Umut veren gelişmeler

Şeker hastalığı ile ilgili son yıllarda büyük gelişmeler yaşanıyor. Yapay pankreas, adacık hücre nakli ve kök hücre ile ilgili çalışmalar sürüyor.
 

Kök hücre nakli

Prof. Dr. Temel Yılmaz, pankreas naklinin büyük bir operasyon olduğunu, nakil yapılan hastaların ömür boyu ilaç kullanması gerektiğini belirtirken çalışmaların en çok hücre nakli ve kök hücre nakli üzerinde yoğunlaştığını anlattı. “Hücre nakli, adacık nakli çalışmaları da dünyada bunu sürdüren 50 kadar merkez vardır.
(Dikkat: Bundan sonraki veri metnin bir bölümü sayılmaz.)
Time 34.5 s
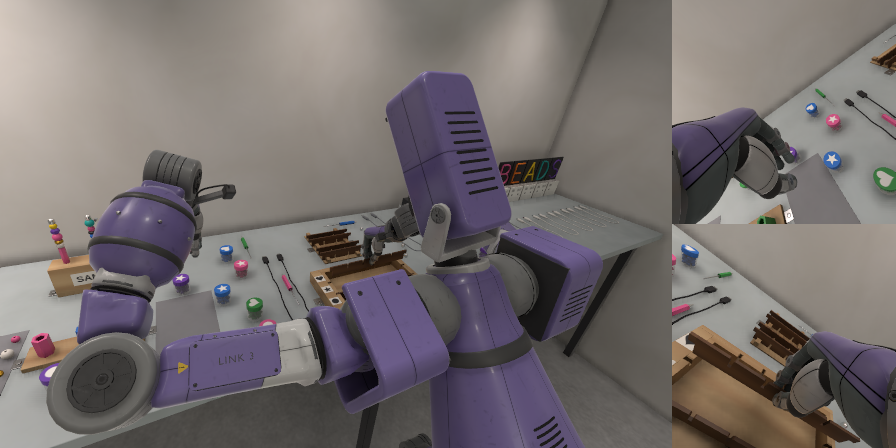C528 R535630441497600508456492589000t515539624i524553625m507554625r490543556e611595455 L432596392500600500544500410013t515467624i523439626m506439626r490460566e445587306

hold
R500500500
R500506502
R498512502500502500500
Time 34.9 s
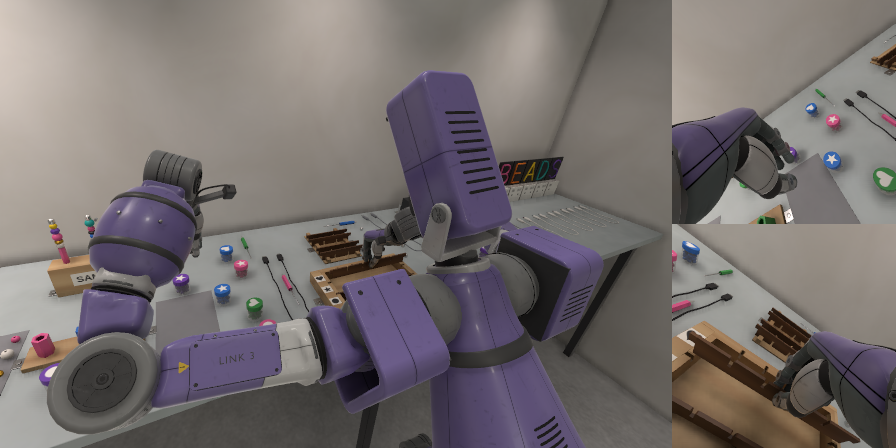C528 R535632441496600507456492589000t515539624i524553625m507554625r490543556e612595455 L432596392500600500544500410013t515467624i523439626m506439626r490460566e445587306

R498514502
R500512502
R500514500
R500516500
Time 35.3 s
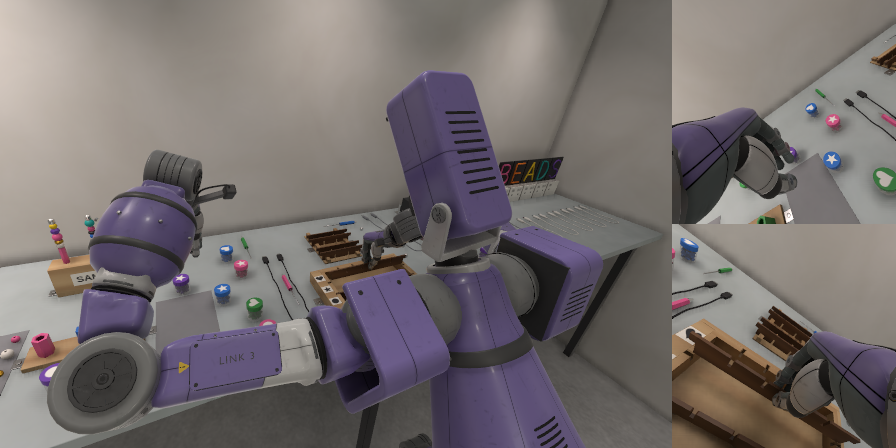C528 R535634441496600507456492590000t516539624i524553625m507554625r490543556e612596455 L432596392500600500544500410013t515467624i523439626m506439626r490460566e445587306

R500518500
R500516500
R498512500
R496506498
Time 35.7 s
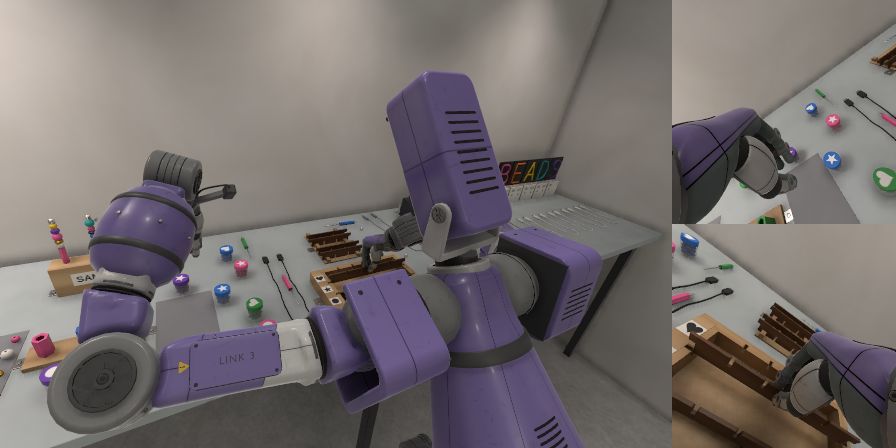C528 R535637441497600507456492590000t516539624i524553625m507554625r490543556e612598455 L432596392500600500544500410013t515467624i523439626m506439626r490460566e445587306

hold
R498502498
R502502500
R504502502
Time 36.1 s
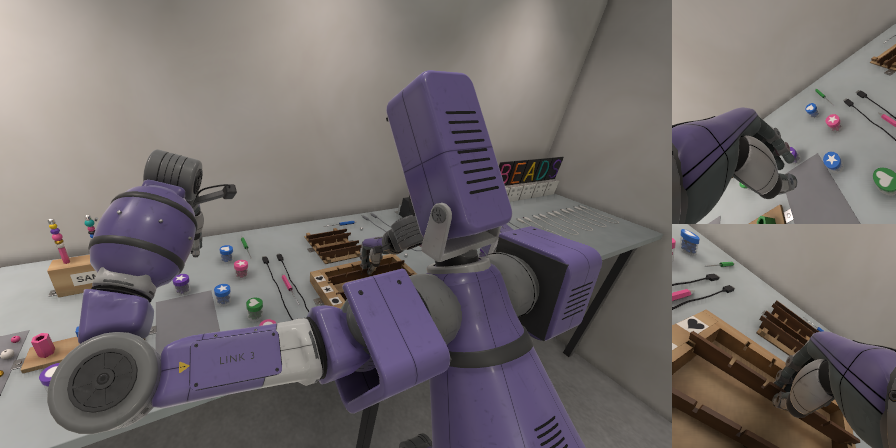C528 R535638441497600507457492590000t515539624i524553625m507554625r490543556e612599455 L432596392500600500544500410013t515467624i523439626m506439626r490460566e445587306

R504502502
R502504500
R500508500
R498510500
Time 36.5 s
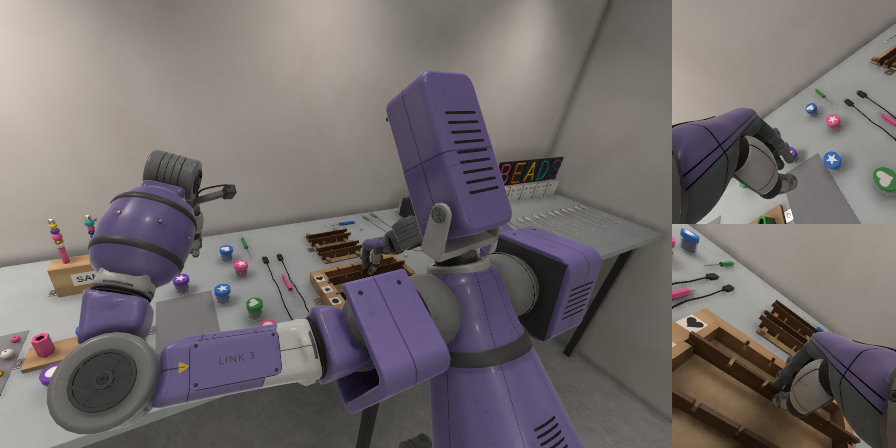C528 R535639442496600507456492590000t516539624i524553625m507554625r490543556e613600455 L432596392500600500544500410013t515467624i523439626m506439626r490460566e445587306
Bizim üniversitemizde de bu konuda çalışmaları biz yürütüyoruz, başlatıyoruz” diyen Yılmaz, kök hücreden insülin salgılayan hücre yapmak ve vücuda yerleştirmek konusunda da çalışmaların yürütüldüğünü, bu konudaki çalışmaların da devam ettiğini anlattı.
 

Adacık nakli

Adacık naklinin ise daha kolay olduğunu anımsatan Yılmaz, “Adacık nakli hem büyük cerrahi operasyon gerektirmeyen, hastanın bayılmasını, uyutulmasını, bir yerinin kesilip açılmasını gerektirmeyen çok kolay bir işlem. Uygulaması yapılıyor başarı oranı düşük, gider gitmez gittiği doku tarafından reddedilip öldürülebiliyor. Bunun üzerine çalışmalar yapılıyor” diye konuştu.